NEW YORK (CNNMoney.com) -- A stimulus program aimed at boosting small business lending is so popular that it has run out of funds -- for the second time.
The Small Business Administration landed $375 million last year in Recovery Act money to temporarily reduce fees and increase the guarantees banks receive on loans made through the agency's lending programs. That money ran out just before Thanksgiving.
Congress appropriated another $125 million in December to extend the incentives through February. The SBA warned lenders late last week that the remaining cash is about to run dry, and could be used up by Monday.
To serve those hoping to score the last remaining dollars, the agency on Sunday reopened its Recovery Loan Queue, the same tool it used in November to handle loans in limbo. The online site allows potential borrowers and lenders to check the progress of their loan request as the SBA allocates its remaining funding. On Monday, the SBA had 15 loans requests pending, for a total of $8.4 million.
Loan applications surged last week as the deadline neared for the Recovery Act incentives. The SBA says the sweeteners have significantly boosted small business lending from its pre-stimulus nadir at the end of 2008. The Small Business Administration's flagship lending program backed 37% more loans in its latest quarter than it did in the same quarter a year earlier, at the height of the credit freeze.
More than 1,000 banks had not made an SBA loan since 2007 have done so since the Recovery Act took effect a year ago, according to the SBA.

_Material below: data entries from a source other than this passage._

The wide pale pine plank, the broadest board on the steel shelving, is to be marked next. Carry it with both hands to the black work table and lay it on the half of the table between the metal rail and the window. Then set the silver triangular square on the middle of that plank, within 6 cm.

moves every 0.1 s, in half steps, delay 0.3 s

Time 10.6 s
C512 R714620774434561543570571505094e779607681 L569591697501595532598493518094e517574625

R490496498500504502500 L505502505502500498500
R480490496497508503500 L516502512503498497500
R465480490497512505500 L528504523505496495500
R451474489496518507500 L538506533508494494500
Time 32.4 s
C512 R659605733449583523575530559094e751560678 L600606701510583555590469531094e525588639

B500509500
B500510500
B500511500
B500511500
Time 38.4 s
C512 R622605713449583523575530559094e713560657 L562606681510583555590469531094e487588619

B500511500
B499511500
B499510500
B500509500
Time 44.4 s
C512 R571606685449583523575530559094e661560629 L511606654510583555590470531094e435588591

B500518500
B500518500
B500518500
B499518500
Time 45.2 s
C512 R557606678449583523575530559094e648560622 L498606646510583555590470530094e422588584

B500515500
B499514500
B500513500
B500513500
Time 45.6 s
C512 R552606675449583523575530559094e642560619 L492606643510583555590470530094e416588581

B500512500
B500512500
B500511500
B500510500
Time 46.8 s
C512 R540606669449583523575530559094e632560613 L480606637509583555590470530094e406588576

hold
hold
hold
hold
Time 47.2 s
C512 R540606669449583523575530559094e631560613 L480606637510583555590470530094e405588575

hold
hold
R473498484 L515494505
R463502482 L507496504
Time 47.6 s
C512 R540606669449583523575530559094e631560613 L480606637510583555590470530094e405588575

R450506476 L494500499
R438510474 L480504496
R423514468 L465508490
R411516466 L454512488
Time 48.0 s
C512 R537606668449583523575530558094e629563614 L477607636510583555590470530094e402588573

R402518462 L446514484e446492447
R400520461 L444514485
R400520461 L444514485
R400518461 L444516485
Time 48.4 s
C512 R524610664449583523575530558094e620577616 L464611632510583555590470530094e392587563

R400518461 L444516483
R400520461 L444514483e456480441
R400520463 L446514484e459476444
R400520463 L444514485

If the cash runs out, the SBA will continue backing small business loans, but borrowers and banks will have to resume paying fees for the guarantees the agency offers. Lenders will also need to put more of their own capital at risk: The stimulus funding enabled the SBA to temporarily lift the percentage of each loan it guarantees against default to 90%, up from a usual max of 85% on small loans and no more than 75% on larger loans.
The SBA would like to see Congress cough up the cash to extend the guarantees a little longer. Several proposed Congressional bills have included provisions to do that, including the jobs bill the House of Representatives passed in December, but none have yet made it through both chambers.
"We know there is still more work to be done," SBA chief Karen Mills said in a prepared statement. "As the president has requested, we will continue to work with Congress to extend these programs through September 2010."
The increased loan guarantee and fee waivers helped get SBA lending back on track, but the agency's loan programs still make up a small percentage of the overall small business credit landscape. The nation's biggest banks continue to shy away from making loans to small businesses: 11 major banks shaved $2.3 billion off their collective small business loan balance in December, according to a Treasury report released last week.